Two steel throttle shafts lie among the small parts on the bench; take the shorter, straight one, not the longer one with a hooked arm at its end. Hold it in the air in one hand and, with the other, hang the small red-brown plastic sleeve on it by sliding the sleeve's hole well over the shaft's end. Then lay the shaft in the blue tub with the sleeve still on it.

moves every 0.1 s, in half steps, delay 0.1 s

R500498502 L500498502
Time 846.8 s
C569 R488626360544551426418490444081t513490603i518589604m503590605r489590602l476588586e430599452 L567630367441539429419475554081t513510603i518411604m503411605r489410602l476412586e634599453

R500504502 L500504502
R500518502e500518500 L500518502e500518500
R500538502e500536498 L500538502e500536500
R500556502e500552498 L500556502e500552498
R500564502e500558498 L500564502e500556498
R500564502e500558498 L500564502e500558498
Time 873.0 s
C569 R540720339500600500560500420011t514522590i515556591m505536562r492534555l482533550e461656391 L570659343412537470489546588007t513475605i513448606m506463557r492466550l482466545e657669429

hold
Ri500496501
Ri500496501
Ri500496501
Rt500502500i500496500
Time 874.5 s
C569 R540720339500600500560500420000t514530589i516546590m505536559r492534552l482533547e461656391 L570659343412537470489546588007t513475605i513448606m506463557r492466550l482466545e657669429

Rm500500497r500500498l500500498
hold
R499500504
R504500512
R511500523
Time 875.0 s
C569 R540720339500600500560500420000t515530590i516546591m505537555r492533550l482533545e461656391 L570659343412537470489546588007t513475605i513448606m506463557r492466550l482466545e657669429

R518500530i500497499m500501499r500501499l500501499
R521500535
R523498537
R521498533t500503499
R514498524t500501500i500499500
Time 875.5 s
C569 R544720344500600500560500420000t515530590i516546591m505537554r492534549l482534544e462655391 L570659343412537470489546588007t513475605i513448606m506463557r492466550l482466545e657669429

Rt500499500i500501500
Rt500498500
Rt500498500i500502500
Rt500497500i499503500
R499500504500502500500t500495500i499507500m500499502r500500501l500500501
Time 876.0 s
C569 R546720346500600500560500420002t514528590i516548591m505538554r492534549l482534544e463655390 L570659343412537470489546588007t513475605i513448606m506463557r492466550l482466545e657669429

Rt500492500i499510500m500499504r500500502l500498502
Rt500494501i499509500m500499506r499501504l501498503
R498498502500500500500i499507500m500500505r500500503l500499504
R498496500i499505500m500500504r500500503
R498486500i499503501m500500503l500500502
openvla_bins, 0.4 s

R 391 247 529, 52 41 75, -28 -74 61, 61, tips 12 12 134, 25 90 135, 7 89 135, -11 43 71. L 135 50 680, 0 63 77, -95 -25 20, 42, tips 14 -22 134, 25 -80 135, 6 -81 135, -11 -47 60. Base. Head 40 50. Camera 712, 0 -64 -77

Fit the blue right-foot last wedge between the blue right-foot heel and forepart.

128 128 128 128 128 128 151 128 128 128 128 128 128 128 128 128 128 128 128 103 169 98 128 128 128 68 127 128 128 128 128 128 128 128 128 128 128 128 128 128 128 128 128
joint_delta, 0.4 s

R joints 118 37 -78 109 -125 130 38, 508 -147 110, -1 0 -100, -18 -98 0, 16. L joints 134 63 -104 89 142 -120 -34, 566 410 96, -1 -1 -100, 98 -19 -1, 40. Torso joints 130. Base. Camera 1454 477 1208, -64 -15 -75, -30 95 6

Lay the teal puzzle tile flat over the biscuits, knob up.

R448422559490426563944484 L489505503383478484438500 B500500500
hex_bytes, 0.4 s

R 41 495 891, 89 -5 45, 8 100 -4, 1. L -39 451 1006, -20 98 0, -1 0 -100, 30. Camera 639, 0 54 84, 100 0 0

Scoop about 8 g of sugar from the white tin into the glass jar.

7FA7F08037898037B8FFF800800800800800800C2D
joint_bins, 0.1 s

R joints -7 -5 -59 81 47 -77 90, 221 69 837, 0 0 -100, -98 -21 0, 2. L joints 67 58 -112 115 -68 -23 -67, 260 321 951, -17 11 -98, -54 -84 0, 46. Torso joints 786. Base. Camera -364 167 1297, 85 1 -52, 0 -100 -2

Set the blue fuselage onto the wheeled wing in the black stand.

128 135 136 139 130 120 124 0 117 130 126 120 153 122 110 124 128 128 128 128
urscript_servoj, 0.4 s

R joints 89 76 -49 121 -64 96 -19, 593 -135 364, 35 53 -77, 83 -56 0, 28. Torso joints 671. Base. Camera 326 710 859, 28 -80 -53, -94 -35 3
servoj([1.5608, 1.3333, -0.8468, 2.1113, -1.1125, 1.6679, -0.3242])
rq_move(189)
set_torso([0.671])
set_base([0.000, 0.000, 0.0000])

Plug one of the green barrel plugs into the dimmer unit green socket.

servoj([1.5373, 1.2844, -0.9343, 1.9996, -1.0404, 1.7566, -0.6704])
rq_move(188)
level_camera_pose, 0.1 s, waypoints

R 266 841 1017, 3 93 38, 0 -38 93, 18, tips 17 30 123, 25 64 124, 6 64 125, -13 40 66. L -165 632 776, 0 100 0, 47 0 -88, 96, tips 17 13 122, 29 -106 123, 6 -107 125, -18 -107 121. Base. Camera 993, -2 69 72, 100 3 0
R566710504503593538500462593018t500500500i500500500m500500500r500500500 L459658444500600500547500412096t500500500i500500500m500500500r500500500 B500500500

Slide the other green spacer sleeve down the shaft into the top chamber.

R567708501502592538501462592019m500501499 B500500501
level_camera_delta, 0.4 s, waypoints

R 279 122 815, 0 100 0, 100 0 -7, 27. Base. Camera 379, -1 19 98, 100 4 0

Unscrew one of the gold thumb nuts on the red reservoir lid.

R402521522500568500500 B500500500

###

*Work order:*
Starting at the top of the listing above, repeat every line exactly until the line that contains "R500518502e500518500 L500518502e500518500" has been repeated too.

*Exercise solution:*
Two steel throttle shafts lie among the small parts on the bench; take the shorter, straight one, not the longer one with a hooked arm at its end. Hold it in the air in one hand and, with the other, hang the small red-brown plastic sleeve on it by sliding the sleeve's hole well over the shaft's end. Then lay the shaft in the blue tub with the sleeve still on it.

moves every 0.1 s, in half steps, delay 0.1 s

R500498502 L500498502
Time 846.8 s
C569 R488626360544551426418490444081t513490603i518589604m503590605r489590602l476588586e430599452 L567630367441539429419475554081t513510603i518411604m503411605r489410602l476412586e634599453

R500504502 L500504502
R500518502e500518500 L500518502e500518500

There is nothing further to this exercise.